今回は「聖年」の司牧的な可能性に関して述べましょう。「司牧」とは「パストラル」という言葉を意味しており、羊飼いであるキリストが相手を丁寧に導いて護る姿勢を指します。言い換えれば「相手をはぐくむこと」です。
「聖年」を過ごしてキリストとの出会いをいっそう深く実感した私たちも「相手をはぐくむ」姿勢を洗練させる努力を積み重ねました。そして今後は、どのような可能性があるのでしょう。それゆえ「聖年」が意図していた可能性を紹介しましょう。その際、⑴時間的な可能性、⑵空間的な可能性、⑶心情的な可能性という三つの側面から考察を加えます。
⑴時間的な可能性——あらゆる世代のキリスト者の人生でなるべく多く免償の機会を提供する工夫 歴代の教皇は「聖年」を設定することで、あらゆるキリスト者の救いの旅を支える努力を積み重ねてきました。当初50年に一度開催された通常聖年の記念行事は、次第に25年に一度開催されるように年数を早める工夫がなされました。それにより、一層数多くのキリスト者たちが神の慈愛のわざに参入することが可能になりました。
通常聖年の開催が50年に一度である場合、人生で一度だけしか免償の機会を得られません。しかし25年に一度の開催である場合は、少なくとも二回あるいは三回は免償の機会を得ることができます。教会は常にメンバーの救いの機会を増やすほうに組織の在り方をあらゆる場面で刷新を続けてきましたが、「聖年」の開催時期を頻繁に設ける工夫も教会の温情の仕儀によるものです。

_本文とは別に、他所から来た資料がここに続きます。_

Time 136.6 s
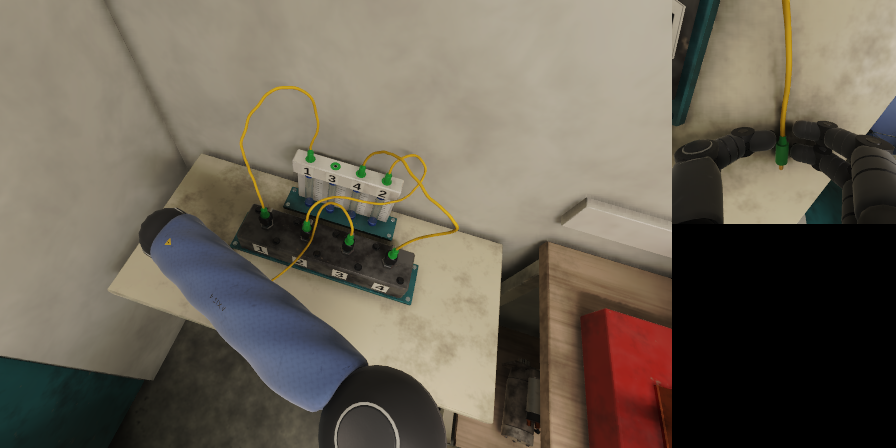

そのうえ25年周期には当てはまらない随時開催の「特別聖年」も折りにふれて行われたので、免償の機会が増えました。
⑵空間的な可能性——巡礼指定教会の広がり それから、ローマの四つの巡礼指定大聖堂以外に巡礼することも、教会による工夫のおかげで可能となりました。教皇と教皇庁による取り計らいに沿った各国の司教団の配慮によって各国の国内版の巡礼指定教会の名称が公表されることで、諸事情で海外に出向くことができないキリスト者たちも巡礼を成し遂げることができるようになりました。この工夫もまた、より一層数多くのキリスト者たちに免償の機会を幅広く得させるための教会の温情による配慮です。
⑶心情的な可能性——「旅する神の民」としての自覚をもって信仰生活を深めるための回心の実現 教皇フランシスコは今回の通常聖年の主題を「希望の巡礼者」として定めましたが、世界中の絶望的な状況からの脱却のための歩みを決意する機会をあらゆるキリスト者に提供する意図があるでしょう。つまり、あらゆるキリスト者が希望をいだいて巡礼することで、この世の砂漠状態の絶望的な生活から脱出する動きをいち早く創り出すことになります。こうして、教皇は世界の状況そのものを善意にあふれた生活の場に転換させようと考えているのかもしれません。聖年における巡礼の歩みは、キリスト者各自の心の底において心情的な変化をもたらします。絶望から希望へと前向きに過ぎ越そうとする意欲をかきたてる行事が「巡礼」なのです。
「希望の巡礼者」は「旅する神の民」とも言い換えることができます。第二バチカン公会議の『教会憲章』における教会共同体を理解する際のキーワード(鍵語)としての「旅する神の民」の団結と助け合いの善きわざを世界全体に輝かす「世の光」としての教会共同体の特長を自覚し直す機会として、2025年の通常聖年が大きな役目を果たすことになります。それぞれのキリスト者が「旅する神の民」としての自覚をもって信仰生活を深めるための回心を実現する場が巡礼指定教会です。そこでの真剣な痛悔の祈りとゆるしの秘跡への向き合いと決意表明が償いの免除と結びついて神の慈愛につつまれる感謝のひとときとなるのです。